In South Africa’s Franschhoek mountains a helicopter drops off abseilers to cut down invasive pine trees that are choking off water supplies to millions of Cape Town residents already facing climate change-induced shortages.
The crews are there to help to remove 54,000 hectares of alien trees by 2025, in the process reclaiming an estimated 55 billion liters of water lost each year — two months of water supply for Cape Town.
Using hand saws to cut saplings while dangling over craggy cliffs, the team is targeting infestations of alien tree species, mainly pine, but also Australian acacia and eucalyptus, that carpet swathes of mountainside in dark green foliage.
Photo: Reuters
“We can’t eradicate the pines, but we’ve got to manage and control them because the scale is too big. It’s a massive problem,” said Louise Stafford, South Africa’s program director at The Nature Conservancy, a non-governmental organization leading the process.
The control of the pines was fast-tracked in 2018, when Cape Town narrowly avoided having its taps run dry during a drought dubbed “Day Zero.”
Pine trees, first introduced from Europe during the 17th century, are now the backbone of South Africa’s commercial forestry industry. However, their small seeds are easily dispersed by the wind and, with no natural enemies, they can spread rapidly from plantations to protected nature reserves, scientists said.
The alien trees also threaten native animals and plants in the Cape Floral Kingdom, where 70 percent of the plants, like the famous fynbos range of plants that are found nowhere else on the planet.
A single pine tree consumes at least 20 percent more water than the fynbos.
The animals under threat include the rough moss frog, which was discovered in 2008, about 100km east of Cape Town on the slopes of Caledon’s Klein Swartberg mountains, which are drained by three vital rivers.
“Out of the five sites we are monitoring, three no longer have any [rough moss] frogs.

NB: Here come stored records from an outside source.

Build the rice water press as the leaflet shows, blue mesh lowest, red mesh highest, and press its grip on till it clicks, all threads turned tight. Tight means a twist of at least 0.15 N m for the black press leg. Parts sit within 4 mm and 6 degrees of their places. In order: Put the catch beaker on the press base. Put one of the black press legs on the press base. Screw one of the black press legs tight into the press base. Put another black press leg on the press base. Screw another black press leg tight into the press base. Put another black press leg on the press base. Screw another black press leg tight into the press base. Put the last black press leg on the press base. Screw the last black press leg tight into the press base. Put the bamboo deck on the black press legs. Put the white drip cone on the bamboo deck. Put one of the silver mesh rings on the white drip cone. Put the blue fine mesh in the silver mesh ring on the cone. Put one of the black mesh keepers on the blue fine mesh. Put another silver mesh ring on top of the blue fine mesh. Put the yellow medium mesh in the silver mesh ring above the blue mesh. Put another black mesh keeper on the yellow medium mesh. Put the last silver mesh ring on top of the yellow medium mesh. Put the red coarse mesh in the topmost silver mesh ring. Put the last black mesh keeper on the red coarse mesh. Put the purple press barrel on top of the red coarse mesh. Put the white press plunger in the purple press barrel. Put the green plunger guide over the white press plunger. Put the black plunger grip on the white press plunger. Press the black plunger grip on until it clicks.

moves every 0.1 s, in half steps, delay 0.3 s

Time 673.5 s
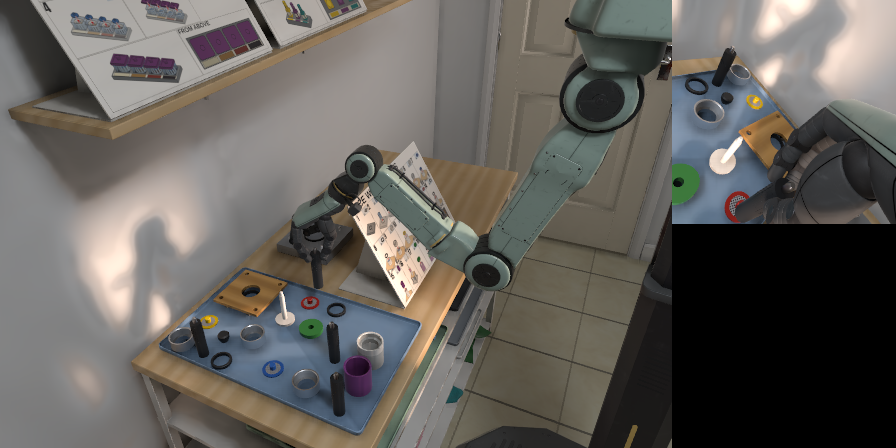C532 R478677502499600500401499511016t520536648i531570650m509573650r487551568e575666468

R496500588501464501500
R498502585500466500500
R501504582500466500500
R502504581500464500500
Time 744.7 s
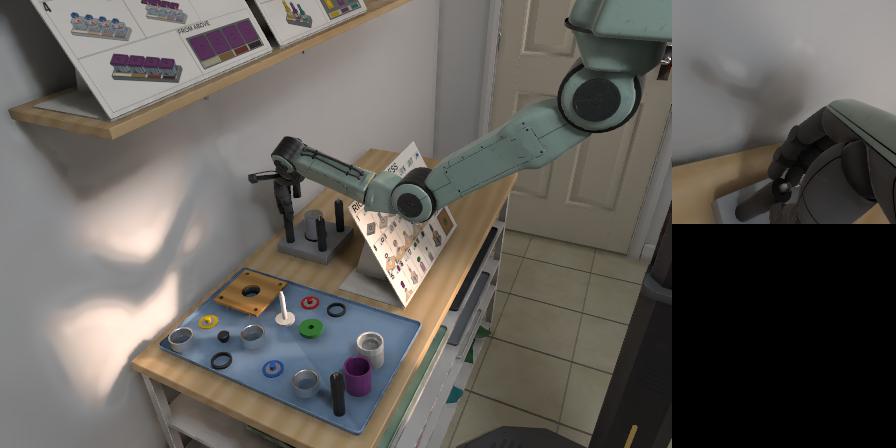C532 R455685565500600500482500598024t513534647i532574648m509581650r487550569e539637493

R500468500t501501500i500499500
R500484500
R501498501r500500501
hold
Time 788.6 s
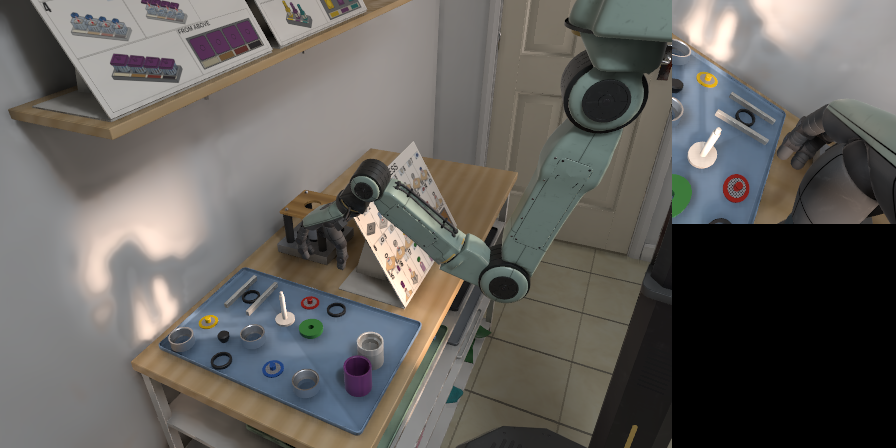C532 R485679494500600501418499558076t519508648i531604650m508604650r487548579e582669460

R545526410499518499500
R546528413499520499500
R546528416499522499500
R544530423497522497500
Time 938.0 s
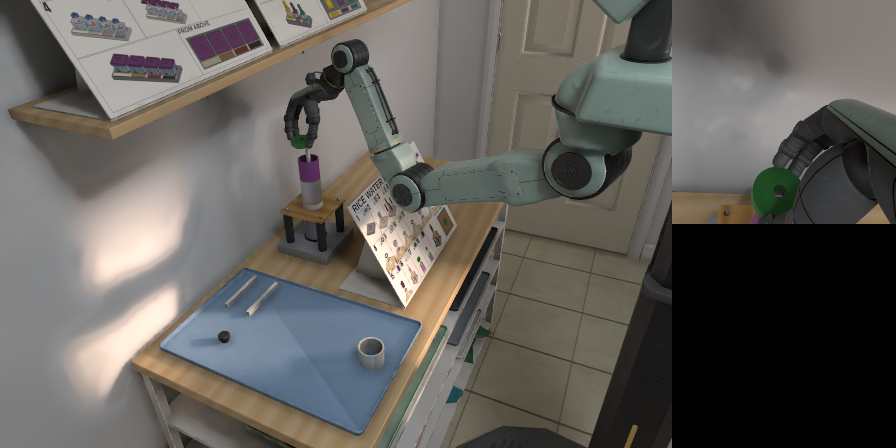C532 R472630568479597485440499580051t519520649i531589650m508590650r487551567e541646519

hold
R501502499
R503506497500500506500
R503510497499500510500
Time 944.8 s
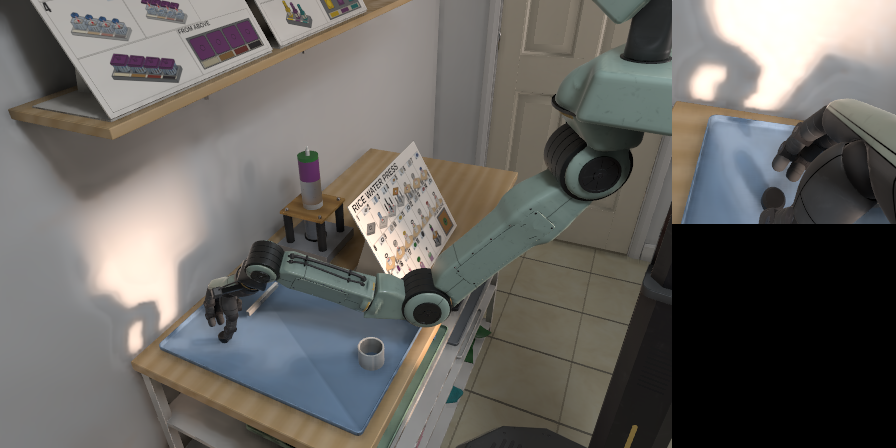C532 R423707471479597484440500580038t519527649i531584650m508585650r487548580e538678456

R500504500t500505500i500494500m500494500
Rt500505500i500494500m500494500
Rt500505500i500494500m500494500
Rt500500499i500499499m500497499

If we do not remove this carpet of pine trees there is no doubt the frogs will become extinct,” said John Measey, a zoologist at Stellenbosch University’s Centre for Invasion Biology.
Removing dense pine thickets is a huge task, but necessary.

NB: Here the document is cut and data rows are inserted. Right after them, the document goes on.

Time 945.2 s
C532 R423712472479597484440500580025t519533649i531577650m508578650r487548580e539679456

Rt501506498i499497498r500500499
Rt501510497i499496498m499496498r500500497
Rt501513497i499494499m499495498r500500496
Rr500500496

“We are eating this elephant piece by piece,” Klein Swartberg Nature Conservancy chairman Lambert Fick said, as workers prepared ahead of a controlled fire to clear the area — a practice that some conservationists regard as risky.
Introducing moths, weevils or mites is also being considered to combat the trees, said Andrew Turner, a restoration ecologist at government agency CapeNature.
“It is not a silver bullet ... [they] cannot get rid of existing infestations, but rather stop it spreading further,” he said.